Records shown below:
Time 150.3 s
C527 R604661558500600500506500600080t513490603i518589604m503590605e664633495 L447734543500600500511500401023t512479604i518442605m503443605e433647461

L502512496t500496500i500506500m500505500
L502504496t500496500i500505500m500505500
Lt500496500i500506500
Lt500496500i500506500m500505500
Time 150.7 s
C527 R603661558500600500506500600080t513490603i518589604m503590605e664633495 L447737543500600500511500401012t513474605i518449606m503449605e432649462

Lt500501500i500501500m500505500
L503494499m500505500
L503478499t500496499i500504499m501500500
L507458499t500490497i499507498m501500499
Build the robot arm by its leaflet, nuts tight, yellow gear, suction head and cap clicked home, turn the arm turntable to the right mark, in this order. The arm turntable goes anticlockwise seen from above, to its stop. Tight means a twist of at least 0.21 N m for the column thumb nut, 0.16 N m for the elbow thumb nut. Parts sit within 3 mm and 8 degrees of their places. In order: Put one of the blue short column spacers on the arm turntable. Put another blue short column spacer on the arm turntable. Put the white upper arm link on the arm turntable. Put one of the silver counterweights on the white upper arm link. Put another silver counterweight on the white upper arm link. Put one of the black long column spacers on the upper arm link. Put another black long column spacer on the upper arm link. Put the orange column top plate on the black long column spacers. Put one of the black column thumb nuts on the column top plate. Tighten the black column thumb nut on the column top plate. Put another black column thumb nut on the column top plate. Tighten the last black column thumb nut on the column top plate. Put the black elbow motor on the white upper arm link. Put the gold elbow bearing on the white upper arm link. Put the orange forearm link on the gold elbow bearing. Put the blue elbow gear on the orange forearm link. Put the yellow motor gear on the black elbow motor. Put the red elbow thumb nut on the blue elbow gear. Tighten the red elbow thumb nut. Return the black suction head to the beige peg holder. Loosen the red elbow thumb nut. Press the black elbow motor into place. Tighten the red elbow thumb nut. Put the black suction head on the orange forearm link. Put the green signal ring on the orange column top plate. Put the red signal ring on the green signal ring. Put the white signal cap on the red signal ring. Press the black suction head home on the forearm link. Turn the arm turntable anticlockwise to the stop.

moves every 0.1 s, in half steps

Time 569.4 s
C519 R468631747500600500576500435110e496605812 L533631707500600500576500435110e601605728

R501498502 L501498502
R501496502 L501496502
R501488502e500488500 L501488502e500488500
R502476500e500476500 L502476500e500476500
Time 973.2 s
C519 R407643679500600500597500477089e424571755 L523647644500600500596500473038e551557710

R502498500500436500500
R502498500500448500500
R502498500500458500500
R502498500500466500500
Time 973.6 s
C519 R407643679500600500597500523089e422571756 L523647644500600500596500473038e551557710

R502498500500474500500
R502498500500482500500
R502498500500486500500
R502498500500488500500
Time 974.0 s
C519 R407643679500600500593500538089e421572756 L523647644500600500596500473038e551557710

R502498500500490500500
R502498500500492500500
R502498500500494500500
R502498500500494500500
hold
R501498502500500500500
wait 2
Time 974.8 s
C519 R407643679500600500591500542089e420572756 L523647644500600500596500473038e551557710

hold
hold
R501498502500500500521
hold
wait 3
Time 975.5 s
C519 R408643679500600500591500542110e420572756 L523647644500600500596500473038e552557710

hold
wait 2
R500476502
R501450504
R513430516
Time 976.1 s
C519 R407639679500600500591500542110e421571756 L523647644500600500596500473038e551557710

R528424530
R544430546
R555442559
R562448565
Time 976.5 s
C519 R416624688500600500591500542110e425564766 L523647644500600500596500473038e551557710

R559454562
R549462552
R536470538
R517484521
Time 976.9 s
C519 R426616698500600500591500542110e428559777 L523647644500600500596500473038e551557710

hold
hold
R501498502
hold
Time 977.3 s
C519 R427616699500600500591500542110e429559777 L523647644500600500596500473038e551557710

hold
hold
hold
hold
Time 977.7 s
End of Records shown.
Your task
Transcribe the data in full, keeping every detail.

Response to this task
Time 150.3 s
C527 R604661558500600500506500600080t513490603i518589604m503590605e664633495 L447734543500600500511500401023t512479604i518442605m503443605e433647461

L502512496t500496500i500506500m500505500
L502504496t500496500i500505500m500505500
Lt500496500i500506500
Lt500496500i500506500m500505500
Time 150.7 s
C527 R603661558500600500506500600080t513490603i518589604m503590605e664633495 L447737543500600500511500401012t513474605i518449606m503449605e432649462

Lt500501500i500501500m500505500
L503494499m500505500
L503478499t500496499i500504499m501500500
L507458499t500490497i499507498m501500499
Build the robot arm by its leaflet, nuts tight, yellow gear, suction head and cap clicked home, turn the arm turntable to the right mark, in this order. The arm turntable goes anticlockwise seen from above, to its stop. Tight means a twist of at least 0.21 N m for the column thumb nut, 0.16 N m for the elbow thumb nut. Parts sit within 3 mm and 8 degrees of their places. In order: Put one of the blue short column spacers on the arm turntable. Put another blue short column spacer on the arm turntable. Put the white upper arm link on the arm turntable. Put one of the silver counterweights on the white upper arm link. Put another silver counterweight on the white upper arm link. Put one of the black long column spacers on the upper arm link. Put another black long column spacer on the upper arm link. Put the orange column top plate on the black long column spacers. Put one of the black column thumb nuts on the column top plate. Tighten the black column thumb nut on the column top plate. Put another black column thumb nut on the column top plate. Tighten the last black column thumb nut on the column top plate. Put the black elbow motor on the white upper arm link. Put the gold elbow bearing on the white upper arm link. Put the orange forearm link on the gold elbow bearing. Put the blue elbow gear on the orange forearm link. Put the yellow motor gear on the black elbow motor. Put the red elbow thumb nut on the blue elbow gear. Tighten the red elbow thumb nut. Return the black suction head to the beige peg holder. Loosen the red elbow thumb nut. Press the black elbow motor into place. Tighten the red elbow thumb nut. Put the black suction head on the orange forearm link. Put the green signal ring on the orange column top plate. Put the red signal ring on the green signal ring. Put the white signal cap on the red signal ring. Press the black suction head home on the forearm link. Turn the arm turntable anticlockwise to the stop.

moves every 0.1 s, in half steps

Time 569.4 s
C519 R468631747500600500576500435110e496605812 L533631707500600500576500435110e601605728

R501498502 L501498502
R501496502 L501496502
R501488502e500488500 L501488502e500488500
R502476500e500476500 L502476500e500476500
Time 973.2 s
C519 R407643679500600500597500477089e424571755 L523647644500600500596500473038e551557710

R502498500500436500500
R502498500500448500500
R502498500500458500500
R502498500500466500500
Time 973.6 s
C519 R407643679500600500597500523089e422571756 L523647644500600500596500473038e551557710

R502498500500474500500
R502498500500482500500
R502498500500486500500
R502498500500488500500
Time 974.0 s
C519 R407643679500600500593500538089e421572756 L523647644500600500596500473038e551557710

R502498500500490500500
R502498500500492500500
R502498500500494500500
R502498500500494500500
hold
R501498502500500500500
wait 2
Time 974.8 s
C519 R407643679500600500591500542089e420572756 L523647644500600500596500473038e551557710

hold
hold
R501498502500500500521
hold
wait 3
Time 975.5 s
C519 R408643679500600500591500542110e420572756 L523647644500600500596500473038e552557710

hold
wait 2
R500476502
R501450504
R513430516
Time 976.1 s
C519 R407639679500600500591500542110e421571756 L523647644500600500596500473038e551557710

R528424530
R544430546
R555442559
R562448565
Time 976.5 s
C519 R416624688500600500591500542110e425564766 L523647644500600500596500473038e551557710

R559454562
R549462552
R536470538
R517484521
Time 976.9 s
C519 R426616698500600500591500542110e428559777 L523647644500600500596500473038e551557710

hold
hold
R501498502
hold
Time 977.3 s
C519 R427616699500600500591500542110e429559777 L523647644500600500596500473038e551557710

hold
hold
hold
hold
Time 977.7 s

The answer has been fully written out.